Tangy Tea

Tangy Tea

By now you’ve surely heard of kombucha, the fermented tea that marries two of Madison’s great loves: health trends and home brewing. Kombucha devotees say it cures what ails you, improving digestion and boosting immunity. But not everyone’s a fan.

“I don’t care for it, actually,” says Greg Wolfson, a manager at the Green Owl Café, where the signature cocktail is kombucha with vodka. “I just can’t really get into it.”

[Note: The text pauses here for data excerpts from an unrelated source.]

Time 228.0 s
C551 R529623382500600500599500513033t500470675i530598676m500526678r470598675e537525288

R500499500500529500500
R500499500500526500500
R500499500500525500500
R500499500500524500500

There is the ick factor. To make kombucha, you need a jellied cake of bacteria and yeast, a “mother” starter that’s added to sweetened tea. As the tea ferments, the mother culture breeds a second cake that can be peeled away and used to make more kombucha. (Enthusiasts give away and sell these baby starters, much like bakers swap sourdough cultures.)

Green Owl buys kombucha from Madison-based NessAlla, and makes its own in the cafe’s basement, brewing flavors like passionfruit and ginger-peppercorn. The tea is tangy and subtly sweet, and, stirred with Yahara Bay vodka, a refreshing accompaniment to the final slide of summer.

But does adding booze to kombucha cancel out its health benefits? Wolfson sees it the other way around: “You shouldn’t feel badly about drinking vodka if you drink it with kombucha.”

RECIPE: Vodka and kombucha cocktail

1 1/2 oz. Yahara Bay vodka

Fill glass with ice. Add vodka; top with kombucha.